The study used data from people paying to use the app collected prospectively between 1 September 2017 and 1 March 2019. The Natural Cycles app used was version 3.0. Basal body temperature measurements, menstruation dates and urinary luteinising hormone test results were recorded by the users directly into the app. People that had variable cycles, or cycles with fewer than 20 days did not take part in the study. This shows that the findings may not be generalisable to the wider population. The assumed 'true' ovulation day is based on retrospective placement according to the Natural Cycles algorithm and is associated with a small margin of error. The data were limited because of the lack of consecutive cycles with complete data entry, which reduced the number of cycles analysed in the study. The study was funded by the company.

Scherwitzl et al. (2017)
Intervention and comparator

Natural Cycles.

Key outcomes

On average, users entered data into the app for 9.8 cycles. App data were used to calculate perfect and typical PIs. Typical-use PI: 6.8 (95% CI 6.4 to 7.2) and 13-cycle typical-use failure rate of 8.3% (95% CI 7.8 to 8.9). Perfect use PI: 1.0 (95% CI 0.5 to 1.5) and a typical-use failure rate of 8.3% (95% CI 7.8 to 8.9) over 13 cycles. Discontinuation over 12 months was 54%. Perfect use was defined as a cycle with no unprotected sex during a 'red day'.

Strengths and limitations

The study used data from all people paying to use the app between August 2014 and August 2017 (and who had agreed to share data for research purposes). Calculation of perfect use required that people record in the app when they had sex. It was optional for users to enter these data. The investigators relied on users to report pregnancies and give information by email. The investigators made some assumptions about pregnancy status if the person stopped using the app. For example, people were assumed to be pregnant if they stopped during the late luteal phase or if they reported a high basal temperature. The study was company funded.

Scherwitzl et al. (2016)
Intervention and comparator

Natural Cycles.

Key outcomes

On average, people entered data into the app for 6.3 cycles. A total of 143 unplanned pregnancies happened during the study, giving a PI of 7.0 for typical use and a life table analysis gave a pregnancy rate of 7.5% per year (95% CI 5.9 to 9.1%). Ten of these pregnancies may have been because of the app incorrectly reporting a 'safe day' during the fertile window, giving a pregnancy rate of 0.5%.

Strengths and limitations

The study contains additional qualitative survey data, which were optional for users to input.

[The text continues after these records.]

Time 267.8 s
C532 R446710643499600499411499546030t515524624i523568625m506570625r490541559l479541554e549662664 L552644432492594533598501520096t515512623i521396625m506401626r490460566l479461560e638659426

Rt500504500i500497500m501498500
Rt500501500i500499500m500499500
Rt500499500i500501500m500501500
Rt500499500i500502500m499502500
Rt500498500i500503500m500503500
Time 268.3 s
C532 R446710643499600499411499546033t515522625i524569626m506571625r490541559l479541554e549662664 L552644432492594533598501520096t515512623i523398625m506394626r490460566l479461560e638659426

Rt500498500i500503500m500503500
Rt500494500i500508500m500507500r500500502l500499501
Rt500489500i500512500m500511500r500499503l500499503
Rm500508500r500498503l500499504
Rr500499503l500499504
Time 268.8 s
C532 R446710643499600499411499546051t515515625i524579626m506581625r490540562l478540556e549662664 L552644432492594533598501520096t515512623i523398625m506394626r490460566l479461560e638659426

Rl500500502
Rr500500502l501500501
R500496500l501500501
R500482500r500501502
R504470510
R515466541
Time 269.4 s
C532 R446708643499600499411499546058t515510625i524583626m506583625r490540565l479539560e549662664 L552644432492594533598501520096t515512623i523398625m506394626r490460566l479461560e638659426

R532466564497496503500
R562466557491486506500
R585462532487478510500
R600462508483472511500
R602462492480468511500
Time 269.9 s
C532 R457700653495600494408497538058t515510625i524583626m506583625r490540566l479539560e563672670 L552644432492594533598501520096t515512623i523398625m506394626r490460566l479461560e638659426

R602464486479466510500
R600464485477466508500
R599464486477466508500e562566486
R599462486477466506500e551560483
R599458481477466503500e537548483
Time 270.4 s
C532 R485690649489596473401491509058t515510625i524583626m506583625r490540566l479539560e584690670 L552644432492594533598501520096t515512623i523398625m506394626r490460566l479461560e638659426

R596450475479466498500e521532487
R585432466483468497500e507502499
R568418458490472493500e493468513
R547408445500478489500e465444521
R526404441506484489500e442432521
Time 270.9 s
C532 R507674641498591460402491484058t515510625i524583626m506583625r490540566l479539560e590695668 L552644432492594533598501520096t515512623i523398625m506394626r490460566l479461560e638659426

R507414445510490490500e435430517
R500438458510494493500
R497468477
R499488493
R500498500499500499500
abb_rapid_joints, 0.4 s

It is unlikely that the data were collected across the whole group. Assumptions about pregnancy status were made in the absence of confirmation. The study was funded by the company.

Scherwitzl et al. (2015)

Intervention and comparator

Natural Cycles.

Key outcomes

App users entered basal body temperature, ovulation test results and menstruation data. The mean delay between the first positive ovulation test to the temperature-based estimation of the ovulation day was 1.9 days. The length of the luteal phase varied on average by 1.25 days per person. Only 0.05% of non-fertile days were falsely attributed and found to be within the fertile window.

Strengths and limitations

This study was company funded.

Sustainability

The company submitted no sustainability claims.

Recent and ongoing studies

The company has stated that 2 manuscripts are being prepared, reporting a UK-specific analysis of observational data and a real-world effectiveness study on contraception using Natural Cycles in 2 countries.